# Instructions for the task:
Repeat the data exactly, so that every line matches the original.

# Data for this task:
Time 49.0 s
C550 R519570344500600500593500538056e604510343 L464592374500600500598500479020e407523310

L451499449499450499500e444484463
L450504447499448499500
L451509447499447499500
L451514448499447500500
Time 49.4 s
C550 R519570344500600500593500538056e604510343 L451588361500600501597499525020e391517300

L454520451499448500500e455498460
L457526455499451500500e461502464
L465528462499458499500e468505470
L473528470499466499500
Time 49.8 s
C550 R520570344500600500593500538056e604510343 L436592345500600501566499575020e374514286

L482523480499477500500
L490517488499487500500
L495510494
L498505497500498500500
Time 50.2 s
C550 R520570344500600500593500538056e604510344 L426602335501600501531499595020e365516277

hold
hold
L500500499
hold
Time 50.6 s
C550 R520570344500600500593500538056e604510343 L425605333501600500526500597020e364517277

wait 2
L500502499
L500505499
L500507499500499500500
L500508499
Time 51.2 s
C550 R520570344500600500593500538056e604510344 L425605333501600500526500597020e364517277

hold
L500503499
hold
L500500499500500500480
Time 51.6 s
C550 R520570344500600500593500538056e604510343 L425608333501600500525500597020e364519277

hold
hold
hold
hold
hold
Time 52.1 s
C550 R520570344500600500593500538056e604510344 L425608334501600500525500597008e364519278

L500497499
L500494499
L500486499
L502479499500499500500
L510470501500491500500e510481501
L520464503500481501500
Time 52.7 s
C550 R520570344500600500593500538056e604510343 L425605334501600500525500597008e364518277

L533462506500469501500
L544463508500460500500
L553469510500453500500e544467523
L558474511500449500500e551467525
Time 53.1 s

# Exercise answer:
Time 49.0 s
C550 R519570344500600500593500538056e604510343 L464592374500600500598500479020e407523310

L451499449499450499500e444484463
L450504447499448499500
L451509447499447499500
L451514448499447500500
Time 49.4 s
C550 R519570344500600500593500538056e604510343 L451588361500600501597499525020e391517300

L454520451499448500500e455498460
L457526455499451500500e461502464
L465528462499458499500e468505470
L473528470499466499500
Time 49.8 s
C550 R520570344500600500593500538056e604510343 L436592345500600501566499575020e374514286

L482523480499477500500
L490517488499487500500
L495510494
L498505497500498500500
Time 50.2 s
C550 R520570344500600500593500538056e604510344 L426602335501600501531499595020e365516277

hold
hold
L500500499
hold
Time 50.6 s
C550 R520570344500600500593500538056e604510343 L425605333501600500526500597020e364517277

wait 2
L500502499
L500505499
L500507499500499500500
L500508499
Time 51.2 s
C550 R520570344500600500593500538056e604510344 L425605333501600500526500597020e364517277

hold
L500503499
hold
L500500499500500500480
Time 51.6 s
C550 R520570344500600500593500538056e604510343 L425608333501600500525500597020e364519277

hold
hold
hold
hold
hold
Time 52.1 s
C550 R520570344500600500593500538056e604510344 L425608334501600500525500597008e364519278

L500497499
L500494499
L500486499
L502479499500499500500
L510470501500491500500e510481501
L520464503500481501500
Time 52.7 s
C550 R520570344500600500593500538056e604510343 L425605334501600500525500597008e364518277

L533462506500469501500
L544463508500460500500
L553469510500453500500e544467523
L558474511500449500500e551467525
Time 53.1 s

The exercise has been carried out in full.